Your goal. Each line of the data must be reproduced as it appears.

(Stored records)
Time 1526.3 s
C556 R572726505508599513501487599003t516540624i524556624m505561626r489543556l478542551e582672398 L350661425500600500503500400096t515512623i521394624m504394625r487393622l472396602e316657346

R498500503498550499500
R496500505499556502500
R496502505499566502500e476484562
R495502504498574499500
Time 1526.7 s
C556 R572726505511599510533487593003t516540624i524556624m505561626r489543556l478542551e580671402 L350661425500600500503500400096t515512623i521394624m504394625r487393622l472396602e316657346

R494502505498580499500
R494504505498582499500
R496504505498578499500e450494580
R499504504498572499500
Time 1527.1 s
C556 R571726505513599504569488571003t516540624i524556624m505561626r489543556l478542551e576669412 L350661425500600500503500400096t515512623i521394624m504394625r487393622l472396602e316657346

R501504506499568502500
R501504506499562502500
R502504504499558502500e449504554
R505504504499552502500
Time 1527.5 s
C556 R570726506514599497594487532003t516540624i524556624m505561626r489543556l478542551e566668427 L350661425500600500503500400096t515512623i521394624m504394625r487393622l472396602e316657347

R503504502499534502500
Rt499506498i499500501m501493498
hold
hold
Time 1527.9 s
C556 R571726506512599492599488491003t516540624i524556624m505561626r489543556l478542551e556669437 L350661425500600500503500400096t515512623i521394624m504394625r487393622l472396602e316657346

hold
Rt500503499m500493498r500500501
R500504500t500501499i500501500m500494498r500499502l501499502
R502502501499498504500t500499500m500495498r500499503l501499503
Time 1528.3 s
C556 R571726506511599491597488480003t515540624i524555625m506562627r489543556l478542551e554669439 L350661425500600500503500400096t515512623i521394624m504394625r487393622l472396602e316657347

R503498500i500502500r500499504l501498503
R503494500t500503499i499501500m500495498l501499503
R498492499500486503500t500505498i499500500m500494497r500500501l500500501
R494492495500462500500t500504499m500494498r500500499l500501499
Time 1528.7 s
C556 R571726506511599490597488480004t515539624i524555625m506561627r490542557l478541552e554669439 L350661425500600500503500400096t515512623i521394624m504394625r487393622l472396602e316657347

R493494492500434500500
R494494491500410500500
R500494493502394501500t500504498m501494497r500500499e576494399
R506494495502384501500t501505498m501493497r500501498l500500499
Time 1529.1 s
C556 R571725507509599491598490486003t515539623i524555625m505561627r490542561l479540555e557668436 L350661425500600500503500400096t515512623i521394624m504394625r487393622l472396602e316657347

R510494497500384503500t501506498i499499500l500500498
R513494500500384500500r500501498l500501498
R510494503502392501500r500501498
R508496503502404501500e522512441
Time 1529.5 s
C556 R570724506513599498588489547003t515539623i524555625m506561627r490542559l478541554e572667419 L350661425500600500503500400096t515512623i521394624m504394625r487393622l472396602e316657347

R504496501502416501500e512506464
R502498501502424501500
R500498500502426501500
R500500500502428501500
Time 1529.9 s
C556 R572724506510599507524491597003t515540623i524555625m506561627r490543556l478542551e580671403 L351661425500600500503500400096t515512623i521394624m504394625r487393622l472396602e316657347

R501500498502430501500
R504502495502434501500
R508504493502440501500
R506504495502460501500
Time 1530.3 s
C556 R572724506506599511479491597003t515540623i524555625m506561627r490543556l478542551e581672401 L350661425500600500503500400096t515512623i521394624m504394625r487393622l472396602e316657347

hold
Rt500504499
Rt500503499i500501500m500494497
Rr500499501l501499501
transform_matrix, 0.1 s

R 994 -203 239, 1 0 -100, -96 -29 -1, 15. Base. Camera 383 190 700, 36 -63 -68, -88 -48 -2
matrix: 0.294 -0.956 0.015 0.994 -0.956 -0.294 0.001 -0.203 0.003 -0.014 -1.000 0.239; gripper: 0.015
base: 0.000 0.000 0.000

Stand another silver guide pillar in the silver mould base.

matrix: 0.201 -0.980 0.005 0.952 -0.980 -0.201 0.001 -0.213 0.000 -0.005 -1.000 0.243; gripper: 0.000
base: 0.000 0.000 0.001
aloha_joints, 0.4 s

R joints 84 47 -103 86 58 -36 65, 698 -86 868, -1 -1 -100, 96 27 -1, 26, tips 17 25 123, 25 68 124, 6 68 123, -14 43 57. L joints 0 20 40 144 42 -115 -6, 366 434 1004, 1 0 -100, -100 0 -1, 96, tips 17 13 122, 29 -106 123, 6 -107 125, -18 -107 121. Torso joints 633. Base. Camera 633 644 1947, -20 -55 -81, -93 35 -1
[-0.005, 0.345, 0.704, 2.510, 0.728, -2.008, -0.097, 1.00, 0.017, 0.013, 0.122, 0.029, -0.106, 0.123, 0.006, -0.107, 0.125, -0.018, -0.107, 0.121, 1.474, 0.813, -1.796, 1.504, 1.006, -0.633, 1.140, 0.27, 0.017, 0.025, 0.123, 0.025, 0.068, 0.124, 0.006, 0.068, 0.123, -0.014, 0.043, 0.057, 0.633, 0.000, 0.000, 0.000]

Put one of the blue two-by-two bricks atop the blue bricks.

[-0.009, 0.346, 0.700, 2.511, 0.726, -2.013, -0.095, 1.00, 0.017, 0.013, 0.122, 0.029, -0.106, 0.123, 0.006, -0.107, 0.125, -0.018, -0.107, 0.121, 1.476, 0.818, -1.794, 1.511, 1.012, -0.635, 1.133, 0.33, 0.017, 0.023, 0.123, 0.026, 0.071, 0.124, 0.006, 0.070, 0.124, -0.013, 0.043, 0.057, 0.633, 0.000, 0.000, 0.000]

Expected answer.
Time 1526.3 s
C556 R572726505508599513501487599003t516540624i524556624m505561626r489543556l478542551e582672398 L350661425500600500503500400096t515512623i521394624m504394625r487393622l472396602e316657346

R498500503498550499500
R496500505499556502500
R496502505499566502500e476484562
R495502504498574499500
Time 1526.7 s
C556 R572726505511599510533487593003t516540624i524556624m505561626r489543556l478542551e580671402 L350661425500600500503500400096t515512623i521394624m504394625r487393622l472396602e316657346

R494502505498580499500
R494504505498582499500
R496504505498578499500e450494580
R499504504498572499500
Time 1527.1 s
C556 R571726505513599504569488571003t516540624i524556624m505561626r489543556l478542551e576669412 L350661425500600500503500400096t515512623i521394624m504394625r487393622l472396602e316657346

R501504506499568502500
R501504506499562502500
R502504504499558502500e449504554
R505504504499552502500
Time 1527.5 s
C556 R570726506514599497594487532003t516540624i524556624m505561626r489543556l478542551e566668427 L350661425500600500503500400096t515512623i521394624m504394625r487393622l472396602e316657347

R503504502499534502500
Rt499506498i499500501m501493498
hold
hold
Time 1527.9 s
C556 R571726506512599492599488491003t516540624i524556624m505561626r489543556l478542551e556669437 L350661425500600500503500400096t515512623i521394624m504394625r487393622l472396602e316657346

hold
Rt500503499m500493498r500500501
R500504500t500501499i500501500m500494498r500499502l501499502
R502502501499498504500t500499500m500495498r500499503l501499503
Time 1528.3 s
C556 R571726506511599491597488480003t515540624i524555625m506562627r489543556l478542551e554669439 L350661425500600500503500400096t515512623i521394624m504394625r487393622l472396602e316657347

R503498500i500502500r500499504l501498503
R503494500t500503499i499501500m500495498l501499503
R498492499500486503500t500505498i499500500m500494497r500500501l500500501
R494492495500462500500t500504499m500494498r500500499l500501499
Time 1528.7 s
C556 R571726506511599490597488480004t515539624i524555625m506561627r490542557l478541552e554669439 L350661425500600500503500400096t515512623i521394624m504394625r487393622l472396602e316657347

R493494492500434500500
R494494491500410500500
R500494493502394501500t500504498m501494497r500500499e576494399
R506494495502384501500t501505498m501493497r500501498l500500499
Time 1529.1 s
C556 R571725507509599491598490486003t515539623i524555625m505561627r490542561l479540555e557668436 L350661425500600500503500400096t515512623i521394624m504394625r487393622l472396602e316657347

R510494497500384503500t501506498i499499500l500500498
R513494500500384500500r500501498l500501498
R510494503502392501500r500501498
R508496503502404501500e522512441
Time 1529.5 s
C556 R570724506513599498588489547003t515539623i524555625m506561627r490542559l478541554e572667419 L350661425500600500503500400096t515512623i521394624m504394625r487393622l472396602e316657347

R504496501502416501500e512506464
R502498501502424501500
R500498500502426501500
R500500500502428501500
Time 1529.9 s
C556 R572724506510599507524491597003t515540623i524555625m506561627r490543556l478542551e580671403 L351661425500600500503500400096t515512623i521394624m504394625r487393622l472396602e316657347

R501500498502430501500
R504502495502434501500
R508504493502440501500
R506504495502460501500
Time 1530.3 s
C556 R572724506506599511479491597003t515540623i524555625m506561627r490543556l478542551e581672401 L350661425500600500503500400096t515512623i521394624m504394625r487393622l472396602e316657347

hold
Rt500504499
Rt500503499i500501500m500494497
Rr500499501l501499501
transform_matrix, 0.1 s

R 994 -203 239, 1 0 -100, -96 -29 -1, 15. Base. Camera 383 190 700, 36 -63 -68, -88 -48 -2
matrix: 0.294 -0.956 0.015 0.994 -0.956 -0.294 0.001 -0.203 0.003 -0.014 -1.000 0.239; gripper: 0.015
base: 0.000 0.000 0.000

Stand another silver guide pillar in the silver mould base.

matrix: 0.201 -0.980 0.005 0.952 -0.980 -0.201 0.001 -0.213 0.000 -0.005 -1.000 0.243; gripper: 0.000
base: 0.000 0.000 0.001
aloha_joints, 0.4 s

R joints 84 47 -103 86 58 -36 65, 698 -86 868, -1 -1 -100, 96 27 -1, 26, tips 17 25 123, 25 68 124, 6 68 123, -14 43 57. L joints 0 20 40 144 42 -115 -6, 366 434 1004, 1 0 -100, -100 0 -1, 96, tips 17 13 122, 29 -106 123, 6 -107 125, -18 -107 121. Torso joints 633. Base. Camera 633 644 1947, -20 -55 -81, -93 35 -1
[-0.005, 0.345, 0.704, 2.510, 0.728, -2.008, -0.097, 1.00, 0.017, 0.013, 0.122, 0.029, -0.106, 0.123, 0.006, -0.107, 0.125, -0.018, -0.107, 0.121, 1.474, 0.813, -1.796, 1.504, 1.006, -0.633, 1.140, 0.27, 0.017, 0.025, 0.123, 0.025, 0.068, 0.124, 0.006, 0.068, 0.123, -0.014, 0.043, 0.057, 0.633, 0.000, 0.000, 0.000]

Put one of the blue two-by-two bricks atop the blue bricks.

[-0.009, 0.346, 0.700, 2.511, 0.726, -2.013, -0.095, 1.00, 0.017, 0.013, 0.122, 0.029, -0.106, 0.123, 0.006, -0.107, 0.125, -0.018, -0.107, 0.121, 1.476, 0.818, -1.794, 1.511, 1.012, -0.635, 1.133, 0.33, 0.017, 0.023, 0.123, 0.026, 0.071, 0.124, 0.006, 0.070, 0.124, -0.013, 0.043, 0.057, 0.633, 0.000, 0.000, 0.000]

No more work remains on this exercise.